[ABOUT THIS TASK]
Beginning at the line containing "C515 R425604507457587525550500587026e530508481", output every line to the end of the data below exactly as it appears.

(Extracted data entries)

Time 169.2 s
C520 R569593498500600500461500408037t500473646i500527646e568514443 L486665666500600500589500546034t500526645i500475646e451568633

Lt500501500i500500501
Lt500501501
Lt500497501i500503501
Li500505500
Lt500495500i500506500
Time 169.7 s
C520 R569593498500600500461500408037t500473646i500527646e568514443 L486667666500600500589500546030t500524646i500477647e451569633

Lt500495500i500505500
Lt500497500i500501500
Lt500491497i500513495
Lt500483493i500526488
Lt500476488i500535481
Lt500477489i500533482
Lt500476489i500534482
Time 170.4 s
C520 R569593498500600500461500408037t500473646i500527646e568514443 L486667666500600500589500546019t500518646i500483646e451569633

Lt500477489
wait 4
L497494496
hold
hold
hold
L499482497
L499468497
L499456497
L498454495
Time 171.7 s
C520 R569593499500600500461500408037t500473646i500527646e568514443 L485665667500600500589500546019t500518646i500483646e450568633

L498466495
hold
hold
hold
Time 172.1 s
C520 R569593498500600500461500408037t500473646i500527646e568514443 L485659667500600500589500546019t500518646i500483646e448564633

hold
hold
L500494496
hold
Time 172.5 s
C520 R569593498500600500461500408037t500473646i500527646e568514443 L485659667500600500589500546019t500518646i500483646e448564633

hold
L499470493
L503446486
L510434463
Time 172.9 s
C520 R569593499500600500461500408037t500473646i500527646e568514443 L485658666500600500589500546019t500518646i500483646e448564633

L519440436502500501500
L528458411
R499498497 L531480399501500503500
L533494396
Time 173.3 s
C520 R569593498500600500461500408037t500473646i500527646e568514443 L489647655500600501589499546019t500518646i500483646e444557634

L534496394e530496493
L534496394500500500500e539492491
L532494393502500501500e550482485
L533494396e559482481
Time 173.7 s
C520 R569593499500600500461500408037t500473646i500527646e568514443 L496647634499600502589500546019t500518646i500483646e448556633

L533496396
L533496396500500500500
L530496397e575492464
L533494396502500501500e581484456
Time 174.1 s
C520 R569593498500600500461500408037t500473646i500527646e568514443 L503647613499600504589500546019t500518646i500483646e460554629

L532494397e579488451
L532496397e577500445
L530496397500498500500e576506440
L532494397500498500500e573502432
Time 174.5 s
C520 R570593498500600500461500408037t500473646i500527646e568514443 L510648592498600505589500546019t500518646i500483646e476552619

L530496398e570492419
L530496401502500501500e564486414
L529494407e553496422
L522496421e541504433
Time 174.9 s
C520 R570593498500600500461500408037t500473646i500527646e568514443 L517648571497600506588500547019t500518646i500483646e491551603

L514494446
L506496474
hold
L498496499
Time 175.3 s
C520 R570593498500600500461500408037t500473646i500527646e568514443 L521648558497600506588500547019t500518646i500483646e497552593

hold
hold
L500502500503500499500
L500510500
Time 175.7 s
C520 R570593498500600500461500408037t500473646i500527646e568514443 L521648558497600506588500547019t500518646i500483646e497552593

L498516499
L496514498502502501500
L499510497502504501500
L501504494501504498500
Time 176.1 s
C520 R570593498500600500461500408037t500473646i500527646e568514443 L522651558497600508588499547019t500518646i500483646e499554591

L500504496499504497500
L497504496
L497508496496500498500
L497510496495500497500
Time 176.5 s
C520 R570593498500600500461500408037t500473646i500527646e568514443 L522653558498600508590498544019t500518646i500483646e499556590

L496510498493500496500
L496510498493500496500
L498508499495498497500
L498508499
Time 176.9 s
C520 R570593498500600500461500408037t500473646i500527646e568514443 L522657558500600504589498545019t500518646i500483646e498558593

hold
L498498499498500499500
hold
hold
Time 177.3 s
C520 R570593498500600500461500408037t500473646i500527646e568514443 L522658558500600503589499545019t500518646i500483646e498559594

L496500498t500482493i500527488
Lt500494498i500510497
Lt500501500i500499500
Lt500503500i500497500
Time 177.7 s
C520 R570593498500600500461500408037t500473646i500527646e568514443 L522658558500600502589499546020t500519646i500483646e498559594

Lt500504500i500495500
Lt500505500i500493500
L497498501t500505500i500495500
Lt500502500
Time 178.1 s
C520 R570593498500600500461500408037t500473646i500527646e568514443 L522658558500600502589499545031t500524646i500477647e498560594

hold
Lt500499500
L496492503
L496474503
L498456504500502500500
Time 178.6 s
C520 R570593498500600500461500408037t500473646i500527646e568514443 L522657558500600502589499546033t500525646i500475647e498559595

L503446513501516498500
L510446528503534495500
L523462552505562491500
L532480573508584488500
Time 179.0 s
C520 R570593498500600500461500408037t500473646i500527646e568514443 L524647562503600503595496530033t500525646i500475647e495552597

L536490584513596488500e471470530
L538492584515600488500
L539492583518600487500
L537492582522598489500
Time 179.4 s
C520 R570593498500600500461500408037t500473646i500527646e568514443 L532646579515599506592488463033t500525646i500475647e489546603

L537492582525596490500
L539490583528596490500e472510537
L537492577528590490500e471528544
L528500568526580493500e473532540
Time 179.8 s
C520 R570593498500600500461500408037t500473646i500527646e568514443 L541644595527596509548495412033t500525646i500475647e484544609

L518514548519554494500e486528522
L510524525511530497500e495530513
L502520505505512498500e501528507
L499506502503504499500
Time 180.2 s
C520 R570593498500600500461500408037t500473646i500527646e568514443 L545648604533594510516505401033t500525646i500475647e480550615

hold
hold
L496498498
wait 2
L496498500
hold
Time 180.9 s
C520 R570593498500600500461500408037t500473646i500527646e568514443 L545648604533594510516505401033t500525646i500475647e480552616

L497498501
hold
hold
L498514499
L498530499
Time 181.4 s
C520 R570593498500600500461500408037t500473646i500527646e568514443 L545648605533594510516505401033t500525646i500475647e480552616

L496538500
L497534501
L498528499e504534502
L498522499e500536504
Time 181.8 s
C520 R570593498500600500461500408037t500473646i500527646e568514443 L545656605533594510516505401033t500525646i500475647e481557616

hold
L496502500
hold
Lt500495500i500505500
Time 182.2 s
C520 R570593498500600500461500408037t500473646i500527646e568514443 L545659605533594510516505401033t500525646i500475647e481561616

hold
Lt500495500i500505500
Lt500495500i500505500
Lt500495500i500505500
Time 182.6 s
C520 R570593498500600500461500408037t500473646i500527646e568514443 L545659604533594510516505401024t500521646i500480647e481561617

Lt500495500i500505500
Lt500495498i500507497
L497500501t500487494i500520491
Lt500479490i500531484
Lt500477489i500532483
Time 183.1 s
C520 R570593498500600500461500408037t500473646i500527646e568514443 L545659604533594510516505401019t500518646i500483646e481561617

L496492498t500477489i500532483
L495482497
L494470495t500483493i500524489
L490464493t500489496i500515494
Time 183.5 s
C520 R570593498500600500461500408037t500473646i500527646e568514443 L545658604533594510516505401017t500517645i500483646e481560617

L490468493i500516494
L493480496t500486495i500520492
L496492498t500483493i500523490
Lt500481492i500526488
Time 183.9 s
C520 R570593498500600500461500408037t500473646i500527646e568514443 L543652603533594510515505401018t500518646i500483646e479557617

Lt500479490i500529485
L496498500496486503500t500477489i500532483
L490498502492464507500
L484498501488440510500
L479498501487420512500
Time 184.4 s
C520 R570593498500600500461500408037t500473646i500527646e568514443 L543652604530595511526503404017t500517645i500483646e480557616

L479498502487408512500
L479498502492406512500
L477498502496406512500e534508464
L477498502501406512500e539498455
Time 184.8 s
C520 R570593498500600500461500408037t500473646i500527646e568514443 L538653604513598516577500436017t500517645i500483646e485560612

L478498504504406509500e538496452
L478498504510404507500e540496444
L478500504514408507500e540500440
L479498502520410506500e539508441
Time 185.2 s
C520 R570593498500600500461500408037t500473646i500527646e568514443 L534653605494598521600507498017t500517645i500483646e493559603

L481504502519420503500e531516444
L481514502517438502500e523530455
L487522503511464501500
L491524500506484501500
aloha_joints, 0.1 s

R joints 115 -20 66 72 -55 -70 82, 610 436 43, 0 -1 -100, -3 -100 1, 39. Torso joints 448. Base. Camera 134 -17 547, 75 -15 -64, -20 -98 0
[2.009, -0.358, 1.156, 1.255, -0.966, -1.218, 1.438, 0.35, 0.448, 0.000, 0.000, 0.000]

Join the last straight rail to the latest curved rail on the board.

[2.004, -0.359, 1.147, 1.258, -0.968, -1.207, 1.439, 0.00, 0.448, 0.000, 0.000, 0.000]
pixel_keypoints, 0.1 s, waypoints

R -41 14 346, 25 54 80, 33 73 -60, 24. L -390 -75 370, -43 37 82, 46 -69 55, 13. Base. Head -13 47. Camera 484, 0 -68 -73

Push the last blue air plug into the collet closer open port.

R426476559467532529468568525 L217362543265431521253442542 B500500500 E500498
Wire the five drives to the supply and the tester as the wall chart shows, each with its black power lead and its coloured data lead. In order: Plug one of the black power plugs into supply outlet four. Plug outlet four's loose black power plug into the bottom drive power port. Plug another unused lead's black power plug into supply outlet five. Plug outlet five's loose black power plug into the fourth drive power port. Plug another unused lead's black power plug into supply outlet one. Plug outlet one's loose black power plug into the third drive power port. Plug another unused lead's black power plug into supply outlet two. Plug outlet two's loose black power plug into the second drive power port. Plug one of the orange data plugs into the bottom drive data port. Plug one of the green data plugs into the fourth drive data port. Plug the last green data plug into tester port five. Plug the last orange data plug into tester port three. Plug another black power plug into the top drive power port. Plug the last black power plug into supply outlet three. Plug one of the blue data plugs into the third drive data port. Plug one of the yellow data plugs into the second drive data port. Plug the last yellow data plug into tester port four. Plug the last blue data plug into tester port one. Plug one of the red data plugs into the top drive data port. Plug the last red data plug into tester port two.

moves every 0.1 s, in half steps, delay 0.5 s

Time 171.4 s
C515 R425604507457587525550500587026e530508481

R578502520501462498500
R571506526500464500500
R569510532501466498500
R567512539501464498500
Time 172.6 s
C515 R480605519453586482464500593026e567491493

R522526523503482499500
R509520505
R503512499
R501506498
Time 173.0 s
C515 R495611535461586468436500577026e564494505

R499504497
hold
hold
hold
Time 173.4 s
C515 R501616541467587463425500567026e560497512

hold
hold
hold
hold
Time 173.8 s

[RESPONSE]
C515 R425604507457587525550500587026e530508481

R578502520501462498500
R571506526500464500500
R569510532501466498500
R567512539501464498500
Time 172.6 s
C515 R480605519453586482464500593026e567491493

R522526523503482499500
R509520505
R503512499
R501506498
Time 173.0 s
C515 R495611535461586468436500577026e564494505

R499504497
hold
hold
hold
Time 173.4 s
C515 R501616541467587463425500567026e560497512

hold
hold
hold
hold
Time 173.8 s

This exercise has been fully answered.